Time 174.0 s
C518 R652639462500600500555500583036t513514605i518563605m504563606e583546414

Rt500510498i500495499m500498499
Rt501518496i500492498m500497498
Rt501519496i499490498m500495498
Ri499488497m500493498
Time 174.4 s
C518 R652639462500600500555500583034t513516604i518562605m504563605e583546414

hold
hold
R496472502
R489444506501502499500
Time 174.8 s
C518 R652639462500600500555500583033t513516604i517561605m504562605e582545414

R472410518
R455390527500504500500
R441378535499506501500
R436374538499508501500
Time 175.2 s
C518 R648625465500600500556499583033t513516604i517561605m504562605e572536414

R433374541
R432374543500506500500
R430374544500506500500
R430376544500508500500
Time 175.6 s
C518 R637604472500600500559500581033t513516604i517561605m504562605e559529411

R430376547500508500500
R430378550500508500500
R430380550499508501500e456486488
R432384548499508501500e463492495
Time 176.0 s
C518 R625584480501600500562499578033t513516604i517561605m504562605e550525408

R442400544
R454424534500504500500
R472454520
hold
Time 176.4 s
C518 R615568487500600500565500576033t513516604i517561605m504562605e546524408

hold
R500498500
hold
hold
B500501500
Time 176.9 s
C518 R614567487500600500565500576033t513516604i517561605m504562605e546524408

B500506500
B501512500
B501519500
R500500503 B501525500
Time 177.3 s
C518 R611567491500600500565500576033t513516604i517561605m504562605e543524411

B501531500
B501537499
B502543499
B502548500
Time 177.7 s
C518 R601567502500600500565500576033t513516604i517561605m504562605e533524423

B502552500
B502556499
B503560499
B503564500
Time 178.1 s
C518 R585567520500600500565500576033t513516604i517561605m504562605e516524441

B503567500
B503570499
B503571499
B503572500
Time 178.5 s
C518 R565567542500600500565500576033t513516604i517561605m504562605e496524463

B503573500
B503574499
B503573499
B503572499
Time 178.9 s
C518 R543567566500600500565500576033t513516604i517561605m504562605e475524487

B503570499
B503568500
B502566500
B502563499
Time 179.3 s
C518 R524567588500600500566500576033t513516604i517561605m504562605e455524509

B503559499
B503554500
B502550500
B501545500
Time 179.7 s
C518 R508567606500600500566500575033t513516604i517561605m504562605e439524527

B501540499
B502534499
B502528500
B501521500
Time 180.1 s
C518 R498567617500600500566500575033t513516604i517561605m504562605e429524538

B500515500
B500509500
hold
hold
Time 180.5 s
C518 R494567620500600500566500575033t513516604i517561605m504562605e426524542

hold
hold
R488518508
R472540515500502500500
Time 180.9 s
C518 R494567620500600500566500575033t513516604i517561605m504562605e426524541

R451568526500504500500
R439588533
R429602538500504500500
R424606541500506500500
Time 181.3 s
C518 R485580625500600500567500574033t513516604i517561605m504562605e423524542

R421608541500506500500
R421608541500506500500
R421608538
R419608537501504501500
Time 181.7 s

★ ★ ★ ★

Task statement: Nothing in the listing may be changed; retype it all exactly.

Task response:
Time 174.0 s
C518 R652639462500600500555500583036t513514605i518563605m504563606e583546414

Rt500510498i500495499m500498499
Rt501518496i500492498m500497498
Rt501519496i499490498m500495498
Ri499488497m500493498
Time 174.4 s
C518 R652639462500600500555500583034t513516604i518562605m504563605e583546414

hold
hold
R496472502
R489444506501502499500
Time 174.8 s
C518 R652639462500600500555500583033t513516604i517561605m504562605e582545414

R472410518
R455390527500504500500
R441378535499506501500
R436374538499508501500
Time 175.2 s
C518 R648625465500600500556499583033t513516604i517561605m504562605e572536414

R433374541
R432374543500506500500
R430374544500506500500
R430376544500508500500
Time 175.6 s
C518 R637604472500600500559500581033t513516604i517561605m504562605e559529411

R430376547500508500500
R430378550500508500500
R430380550499508501500e456486488
R432384548499508501500e463492495
Time 176.0 s
C518 R625584480501600500562499578033t513516604i517561605m504562605e550525408

R442400544
R454424534500504500500
R472454520
hold
Time 176.4 s
C518 R615568487500600500565500576033t513516604i517561605m504562605e546524408

hold
R500498500
hold
hold
B500501500
Time 176.9 s
C518 R614567487500600500565500576033t513516604i517561605m504562605e546524408

B500506500
B501512500
B501519500
R500500503 B501525500
Time 177.3 s
C518 R611567491500600500565500576033t513516604i517561605m504562605e543524411

B501531500
B501537499
B502543499
B502548500
Time 177.7 s
C518 R601567502500600500565500576033t513516604i517561605m504562605e533524423

B502552500
B502556499
B503560499
B503564500
Time 178.1 s
C518 R585567520500600500565500576033t513516604i517561605m504562605e516524441

B503567500
B503570499
B503571499
B503572500
Time 178.5 s
C518 R565567542500600500565500576033t513516604i517561605m504562605e496524463

B503573500
B503574499
B503573499
B503572499
Time 178.9 s
C518 R543567566500600500565500576033t513516604i517561605m504562605e475524487

B503570499
B503568500
B502566500
B502563499
Time 179.3 s
C518 R524567588500600500566500576033t513516604i517561605m504562605e455524509

B503559499
B503554500
B502550500
B501545500
Time 179.7 s
C518 R508567606500600500566500575033t513516604i517561605m504562605e439524527

B501540499
B502534499
B502528500
B501521500
Time 180.1 s
C518 R498567617500600500566500575033t513516604i517561605m504562605e429524538

B500515500
B500509500
hold
hold
Time 180.5 s
C518 R494567620500600500566500575033t513516604i517561605m504562605e426524542

hold
hold
R488518508
R472540515500502500500
Time 180.9 s
C518 R494567620500600500566500575033t513516604i517561605m504562605e426524541

R451568526500504500500
R439588533
R429602538500504500500
R424606541500506500500
Time 181.3 s
C518 R485580625500600500567500574033t513516604i517561605m504562605e423524542

R421608541500506500500
R421608541500506500500
R421608538
R419608537501504501500
Time 181.7 s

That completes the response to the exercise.